寒煙見梨箬貌美傾城,眸光漸漸成了一股冷意。不動聲色的渡到卿晟身旁,大著膽子勾住卿晟的胳膊,露出柔婉的笑意。
“公子,你可不能隨意應承女子的要求呢。若是做不到,可要讓人失望了。”
卿晟沒有甩開寒煙的攀上來的手,清俊的麵容淡清如水,隻是明淨的雙眸依舊對著梨箬的眸子。
“七日後,我在這裏等你。”紅衣雪膚,梨箬宛如陶瓷娃娃般,眸裏亦是對著卿晟的眼,她輕輕點了點頭。
“好。”卿晟清潤好聽的聲音敲打在梨箬的心上,蕩起了圈圈漣漪。
“公子,時辰不早了,若是不回去,就不妥了。”寒煙微笑的嘴角微微僵硬了,似乎那女子並不把自己放在眼裏呢。
“梨丫頭,又害我好找。”梨箬穩穩落入一個懷抱裏,耳邊響起那個熟悉的聲音,他紅色的衣擺隨風輕揚灑脫。
被風一帶過,梨箬有些冷的顫了顫身子。下意識的攏了攏身上的袍子,卻發現是一件男式的衣袍。抬眼,看向亦是衣服濕透的卿晟。
“澈。”梨箬對上希澈依舊妖嬈的笑顏,暖暖的喚道,“我冷。”
希澈一驚,發現梨箬的不對勁。立馬扳過梨箬對著自己,伸手探了探梨箬的額頭,還好沒有發燒。
“怎麼全身濕透了?”希澈將自己大紅的衣袍脫了下來蓋在梨箬身上,而梨箬早已將十四的外袍拿在手中。
“十四,謝謝你。”梨箬握著衣袍,走到十四身邊,遞給了他。
不好意思的饒饒頭,十四笑著說了句沒關係。
“剛才小姐不小心掉入湖水中了。
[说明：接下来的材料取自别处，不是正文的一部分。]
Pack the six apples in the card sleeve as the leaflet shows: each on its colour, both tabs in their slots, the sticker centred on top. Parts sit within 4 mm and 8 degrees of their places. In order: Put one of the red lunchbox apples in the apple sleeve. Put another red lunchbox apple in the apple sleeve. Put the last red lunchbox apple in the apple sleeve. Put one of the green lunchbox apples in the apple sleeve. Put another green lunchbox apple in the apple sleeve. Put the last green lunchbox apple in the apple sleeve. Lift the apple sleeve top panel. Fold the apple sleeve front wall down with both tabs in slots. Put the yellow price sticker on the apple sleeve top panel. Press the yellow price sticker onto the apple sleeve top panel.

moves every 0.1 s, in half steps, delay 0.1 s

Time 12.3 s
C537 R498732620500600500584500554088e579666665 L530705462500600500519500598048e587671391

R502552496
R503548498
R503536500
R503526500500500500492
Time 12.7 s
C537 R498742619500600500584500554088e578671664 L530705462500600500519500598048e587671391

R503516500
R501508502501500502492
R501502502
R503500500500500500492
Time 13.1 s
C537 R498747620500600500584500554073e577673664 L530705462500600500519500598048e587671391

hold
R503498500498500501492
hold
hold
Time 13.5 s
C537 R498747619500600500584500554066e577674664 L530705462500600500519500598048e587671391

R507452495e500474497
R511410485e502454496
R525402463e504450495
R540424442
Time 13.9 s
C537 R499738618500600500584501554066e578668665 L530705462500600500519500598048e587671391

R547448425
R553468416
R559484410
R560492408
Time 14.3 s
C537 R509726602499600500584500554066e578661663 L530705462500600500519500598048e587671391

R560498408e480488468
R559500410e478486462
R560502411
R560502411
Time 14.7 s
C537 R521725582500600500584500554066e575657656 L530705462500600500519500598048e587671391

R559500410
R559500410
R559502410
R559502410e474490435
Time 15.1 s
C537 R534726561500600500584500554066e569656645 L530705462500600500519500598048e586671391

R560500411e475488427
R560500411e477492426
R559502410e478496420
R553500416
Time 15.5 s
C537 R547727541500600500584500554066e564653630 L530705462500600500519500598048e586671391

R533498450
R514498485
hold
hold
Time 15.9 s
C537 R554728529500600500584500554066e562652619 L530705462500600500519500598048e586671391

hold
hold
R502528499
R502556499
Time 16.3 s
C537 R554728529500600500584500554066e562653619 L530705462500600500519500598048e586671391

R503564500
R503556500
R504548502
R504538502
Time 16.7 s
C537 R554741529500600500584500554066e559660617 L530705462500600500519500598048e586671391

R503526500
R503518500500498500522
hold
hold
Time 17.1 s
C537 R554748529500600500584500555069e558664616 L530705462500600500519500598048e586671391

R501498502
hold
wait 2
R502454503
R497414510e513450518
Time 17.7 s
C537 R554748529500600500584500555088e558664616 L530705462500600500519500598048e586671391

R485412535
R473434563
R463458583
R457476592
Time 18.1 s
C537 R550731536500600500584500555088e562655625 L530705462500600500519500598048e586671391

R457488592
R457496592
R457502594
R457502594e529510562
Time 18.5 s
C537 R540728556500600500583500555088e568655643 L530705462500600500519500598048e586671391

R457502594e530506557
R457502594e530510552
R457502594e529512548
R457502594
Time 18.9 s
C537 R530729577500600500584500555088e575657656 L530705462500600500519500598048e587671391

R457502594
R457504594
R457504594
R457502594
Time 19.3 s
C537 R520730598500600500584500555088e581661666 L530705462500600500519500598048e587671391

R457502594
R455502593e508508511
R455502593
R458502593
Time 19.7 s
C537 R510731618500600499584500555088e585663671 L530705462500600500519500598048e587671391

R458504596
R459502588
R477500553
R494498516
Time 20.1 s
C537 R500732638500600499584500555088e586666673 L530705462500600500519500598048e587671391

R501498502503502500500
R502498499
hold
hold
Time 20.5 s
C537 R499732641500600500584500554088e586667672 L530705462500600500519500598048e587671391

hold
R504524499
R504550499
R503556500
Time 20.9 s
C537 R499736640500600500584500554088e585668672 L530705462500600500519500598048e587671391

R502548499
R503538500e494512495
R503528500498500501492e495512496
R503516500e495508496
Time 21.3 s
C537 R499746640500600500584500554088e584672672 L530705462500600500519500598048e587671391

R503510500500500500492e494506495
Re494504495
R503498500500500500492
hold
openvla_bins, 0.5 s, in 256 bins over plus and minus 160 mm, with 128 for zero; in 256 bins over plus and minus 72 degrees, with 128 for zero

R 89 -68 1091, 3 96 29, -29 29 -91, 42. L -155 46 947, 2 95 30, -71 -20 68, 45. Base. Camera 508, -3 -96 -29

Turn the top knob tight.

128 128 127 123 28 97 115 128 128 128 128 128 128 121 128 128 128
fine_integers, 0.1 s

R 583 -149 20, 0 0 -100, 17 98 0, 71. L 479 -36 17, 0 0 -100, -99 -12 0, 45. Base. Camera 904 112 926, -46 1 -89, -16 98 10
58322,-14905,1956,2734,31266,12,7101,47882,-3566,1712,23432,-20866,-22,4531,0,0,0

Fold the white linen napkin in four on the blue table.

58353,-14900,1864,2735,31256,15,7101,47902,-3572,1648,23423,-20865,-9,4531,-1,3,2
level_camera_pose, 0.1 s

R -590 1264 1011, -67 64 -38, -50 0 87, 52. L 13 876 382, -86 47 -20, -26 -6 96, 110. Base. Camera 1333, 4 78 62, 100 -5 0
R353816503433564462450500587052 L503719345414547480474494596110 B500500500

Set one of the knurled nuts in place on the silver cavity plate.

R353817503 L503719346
”見希澈抬眸望向自己這邊,花奴立刻開口。
“丫頭,你怎麼這般不小心?”希澈疼惜的拉過梨箬,將她護在懷中。“冷壞了吧?”
“不冷。”揚起像暖陽般的笑顏,梨箬努了努鼻子縮在希澈懷裏,不冷才怪呢?可是,她不想希澈擔心呢。
“我們該回家了。”希澈笑道,摟著梨箬,鼻尖是剛才被他迷了心智掉落下來的粉白花兒。
“好。”梨箬莞爾,伸手幫希澈拿走鼻翼的花朵,握在手中。
餘光瞧著卿晟慵懶的倚在身旁的梨樹下,就如當初的一樣,讓梨箬心微微的絞著疼。突然間,真的有種恍若隔世的感覺。她承認,她卑鄙。她不過是在借由希澈,讓卿晟認定她不是梨箬而離去。
可是, 五年不見,她小瞧了他。他本就不似常人,那般容易被激怒的,顏卿晟對她的忍耐程度永遠勝過別人。
卿晟蹙眉看著相擁而至,親密無間的兩人。好看的眉角輕輕彎起,箬兒,你這樣做確實讓我心裏有股不可抑製的怒氣呢?苦澀的揚了揚嘴角。可是白梨箬,也隻有你可以輕易的挑戰我的極限。他的眸光依舊認真的看著她的眼,她的眉以及曾經那些隻對他展現的神情,現在卻不屬於自己。卿晟將梨箬深深的望入眼底,似是要彌補五年時間錯失的一切。
麵上雖然風輕雲淡,但是他的心像是被千斤重石壓得喘不過氣一般。掩下他的情緒,臉上又恢複那樣玩世不恭,放蕩不羈,那般慵懶的神態。